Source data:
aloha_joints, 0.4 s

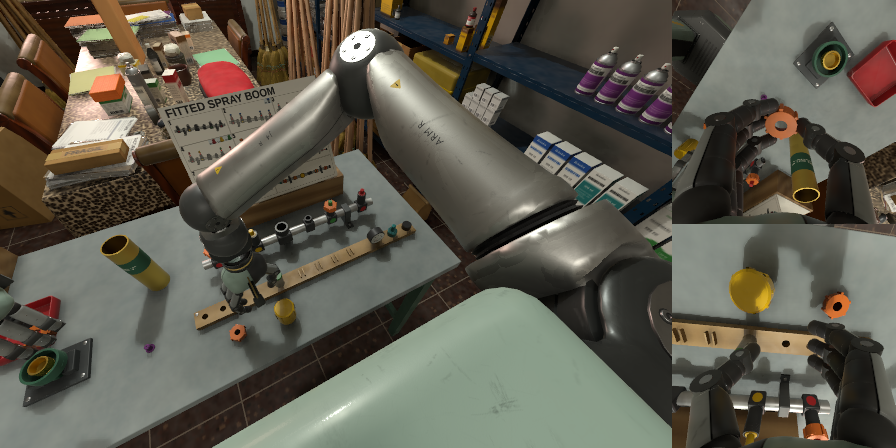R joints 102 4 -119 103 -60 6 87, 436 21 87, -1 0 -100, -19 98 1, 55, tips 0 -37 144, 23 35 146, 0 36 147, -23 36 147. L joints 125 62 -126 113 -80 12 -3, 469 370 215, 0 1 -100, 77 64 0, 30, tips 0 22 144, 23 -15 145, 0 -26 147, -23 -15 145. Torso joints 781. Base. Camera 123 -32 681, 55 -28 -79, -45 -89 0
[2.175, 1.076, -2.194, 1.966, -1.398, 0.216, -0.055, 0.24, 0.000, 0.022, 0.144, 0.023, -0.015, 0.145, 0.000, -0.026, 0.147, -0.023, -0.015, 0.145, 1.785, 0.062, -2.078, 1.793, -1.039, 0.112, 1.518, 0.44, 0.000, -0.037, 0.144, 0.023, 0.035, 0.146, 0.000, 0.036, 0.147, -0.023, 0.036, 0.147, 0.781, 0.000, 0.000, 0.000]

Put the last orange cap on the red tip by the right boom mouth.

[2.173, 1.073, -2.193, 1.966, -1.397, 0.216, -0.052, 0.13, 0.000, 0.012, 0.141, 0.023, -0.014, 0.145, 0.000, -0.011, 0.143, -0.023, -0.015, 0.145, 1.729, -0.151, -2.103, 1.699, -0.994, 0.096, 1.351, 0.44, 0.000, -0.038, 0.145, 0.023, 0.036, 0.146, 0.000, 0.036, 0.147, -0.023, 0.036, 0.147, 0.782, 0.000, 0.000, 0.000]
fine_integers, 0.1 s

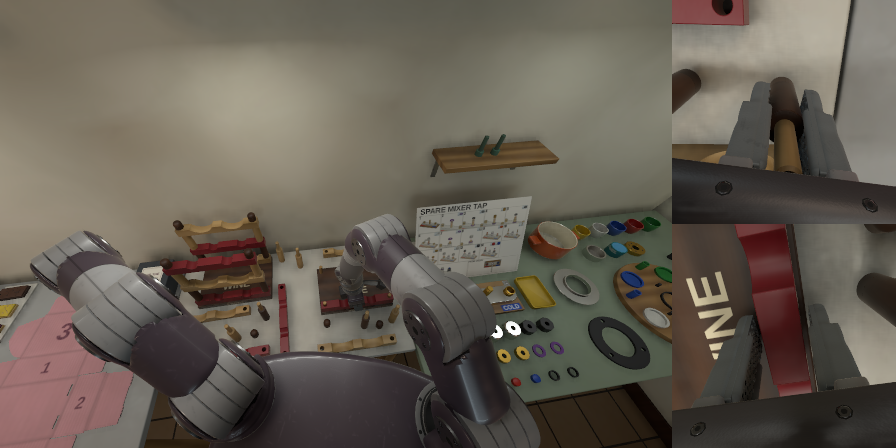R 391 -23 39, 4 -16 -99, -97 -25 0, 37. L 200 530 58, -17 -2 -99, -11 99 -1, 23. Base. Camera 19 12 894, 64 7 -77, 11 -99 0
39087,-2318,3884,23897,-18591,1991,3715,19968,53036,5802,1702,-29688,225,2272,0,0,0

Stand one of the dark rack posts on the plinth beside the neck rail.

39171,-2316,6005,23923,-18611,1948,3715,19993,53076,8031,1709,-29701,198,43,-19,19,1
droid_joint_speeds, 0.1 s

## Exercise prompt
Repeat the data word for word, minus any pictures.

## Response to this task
aloha_joints, 0.4 s

R joints 102 4 -119 103 -60 6 87, 436 21 87, -1 0 -100, -19 98 1, 55, tips 0 -37 144, 23 35 146, 0 36 147, -23 36 147. L joints 125 62 -126 113 -80 12 -3, 469 370 215, 0 1 -100, 77 64 0, 30, tips 0 22 144, 23 -15 145, 0 -26 147, -23 -15 145. Torso joints 781. Base. Camera 123 -32 681, 55 -28 -79, -45 -89 0
[2.175, 1.076, -2.194, 1.966, -1.398, 0.216, -0.055, 0.24, 0.000, 0.022, 0.144, 0.023, -0.015, 0.145, 0.000, -0.026, 0.147, -0.023, -0.015, 0.145, 1.785, 0.062, -2.078, 1.793, -1.039, 0.112, 1.518, 0.44, 0.000, -0.037, 0.144, 0.023, 0.035, 0.146, 0.000, 0.036, 0.147, -0.023, 0.036, 0.147, 0.781, 0.000, 0.000, 0.000]

Put the last orange cap on the red tip by the right boom mouth.

[2.173, 1.073, -2.193, 1.966, -1.397, 0.216, -0.052, 0.13, 0.000, 0.012, 0.141, 0.023, -0.014, 0.145, 0.000, -0.011, 0.143, -0.023, -0.015, 0.145, 1.729, -0.151, -2.103, 1.699, -0.994, 0.096, 1.351, 0.44, 0.000, -0.038, 0.145, 0.023, 0.036, 0.146, 0.000, 0.036, 0.147, -0.023, 0.036, 0.147, 0.782, 0.000, 0.000, 0.000]
fine_integers, 0.1 s

R 391 -23 39, 4 -16 -99, -97 -25 0, 37. L 200 530 58, -17 -2 -99, -11 99 -1, 23. Base. Camera 19 12 894, 64 7 -77, 11 -99 0
39087,-2318,3884,23897,-18591,1991,3715,19968,53036,5802,1702,-29688,225,2272,0,0,0

Stand one of the dark rack posts on the plinth beside the neck rail.

39171,-2316,6005,23923,-18611,1948,3715,19993,53076,8031,1709,-29701,198,43,-19,19,1
droid_joint_speeds, 0.1 s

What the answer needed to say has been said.